Founded August 1945 on a Philippine Island beach
 

 

Little Red Outhouse

by Ron York, 5th RCT, circa 1980.

Jim Rockford and I were in the same outfit during the war, I learned last night while watching TV.

Rockford is James Garner's gumshoe character who solves crimes with wisecracks.

I'm not much of a Rockford fan, and was about to switch him off when the detective identified a suspect as "an old buddy from the 5th RCT” — my old Korean War outfit. He even had the little red outhouse patch on his jacket.

That perked up my ears. I hadn't heard the 5th RCT mentioned since I got out of the Army 26 years ago.

The Rockford episode turned out to be the usual tripe. A bunch of ex-military nuts had a mass of arms and explosives cached in the desert, and when Rockford became suspicious, one of them tried to "tag" him with a grenade.

I kept waiting for more references to the 5th RCT, to no avail. But I enjoyed a nostalgia episode anyway, as my mind went back to 1952, the torrid summer and the freezing winter in “The Land of the Morning Calm" — Korea.

The reason I’ve never met anyone else who served in the 5th is that an RCT is a small outfit—just an infantry regiment supported by its own artillery and engineers.

I went to the Orient thinking I might get into the 1st Cavalry Division or the 2nd Infantry, which were historic units with huge, brightly colored shoulder patches. When I was assigned to the 5th RCT, I didn't even know what it was.

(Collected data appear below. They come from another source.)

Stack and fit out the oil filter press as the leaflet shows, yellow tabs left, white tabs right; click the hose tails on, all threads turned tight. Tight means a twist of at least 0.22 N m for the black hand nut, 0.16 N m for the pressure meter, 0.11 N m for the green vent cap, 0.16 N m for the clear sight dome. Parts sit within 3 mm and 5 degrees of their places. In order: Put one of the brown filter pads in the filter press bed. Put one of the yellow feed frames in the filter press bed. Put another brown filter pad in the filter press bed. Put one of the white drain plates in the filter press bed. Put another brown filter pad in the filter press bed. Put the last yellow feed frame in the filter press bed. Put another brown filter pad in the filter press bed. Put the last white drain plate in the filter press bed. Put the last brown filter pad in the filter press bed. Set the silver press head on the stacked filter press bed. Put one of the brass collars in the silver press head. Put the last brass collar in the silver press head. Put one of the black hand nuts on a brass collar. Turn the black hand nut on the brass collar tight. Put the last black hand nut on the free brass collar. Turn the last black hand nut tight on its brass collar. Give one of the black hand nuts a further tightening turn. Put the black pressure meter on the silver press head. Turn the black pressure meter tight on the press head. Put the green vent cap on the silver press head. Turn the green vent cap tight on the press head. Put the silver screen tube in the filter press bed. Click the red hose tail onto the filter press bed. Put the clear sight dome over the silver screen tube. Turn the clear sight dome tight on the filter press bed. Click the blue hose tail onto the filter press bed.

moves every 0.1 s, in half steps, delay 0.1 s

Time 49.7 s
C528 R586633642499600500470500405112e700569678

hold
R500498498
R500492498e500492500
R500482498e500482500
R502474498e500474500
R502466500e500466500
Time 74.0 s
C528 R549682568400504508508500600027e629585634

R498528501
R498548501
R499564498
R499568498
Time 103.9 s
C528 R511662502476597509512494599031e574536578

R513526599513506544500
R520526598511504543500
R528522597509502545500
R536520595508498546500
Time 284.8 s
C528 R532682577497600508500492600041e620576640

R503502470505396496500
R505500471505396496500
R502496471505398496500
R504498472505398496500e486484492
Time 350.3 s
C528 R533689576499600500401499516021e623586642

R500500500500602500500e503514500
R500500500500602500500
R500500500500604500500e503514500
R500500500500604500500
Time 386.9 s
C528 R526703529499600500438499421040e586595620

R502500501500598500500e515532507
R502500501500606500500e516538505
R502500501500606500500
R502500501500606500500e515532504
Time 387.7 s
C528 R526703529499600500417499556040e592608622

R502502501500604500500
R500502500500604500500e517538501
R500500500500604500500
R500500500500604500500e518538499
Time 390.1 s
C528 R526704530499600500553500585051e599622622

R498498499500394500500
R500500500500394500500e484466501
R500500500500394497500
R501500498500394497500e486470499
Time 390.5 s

Its shoulder patch was a red pentagon with a white border. It did look like the "little red outhouse" Rockford mentioned, tho’ we used a more vivid word than "outhouse."

As a self-sustaining unit, an RCT (Regimental Combat Team) was kind of a utility infielder of the war zone, moving from place to place to plug gaps, bolster larger units or do unpleasant little tasks.

In my short stay, we were attached in rapid order to three famous infantry divisions, the 24th, 25th and 45th. But the war, by then, had degenerated into a nasty slugfest along a fixed front, and little happened that was exciting or good material for "war stories" in my old age.

We worked with some colorful characters, though... like the Turkish Brigade which moved in beside us once on the front. They quickly became, to us, "those crazy Turks." While we Americans were happy to keep things nice and peaceful in our zone, the Turks seemed to be spoiling for a fight. When nothing was going on, they'd go out and stir something up.

Night after night, the stillness would be shattered by gunfire, grenade blasts and tracers as the descendants of the Sultans proved their mettle.

We heard rumors that the Turks often attacked with scimitars, carving up the Communists with great delight, but this was never substantiated.

We worked with some Thai landers and Filipinos, too, and other national groups which made up the United Nations forces.

If you watch TV's "M.A.S.H.", by the way, don't think those hospital zanies are 100 percent fictional. They aren't! The Korean War was a crazy one, with very little popular support at home, and the participants tried to maintain their sanity by finding humor in weird situations.

The 5th RCT was crawling with smart alecks like Jim Rockford.

 

The Taro Leaf, Vol 64(3) Summer 2010, pg.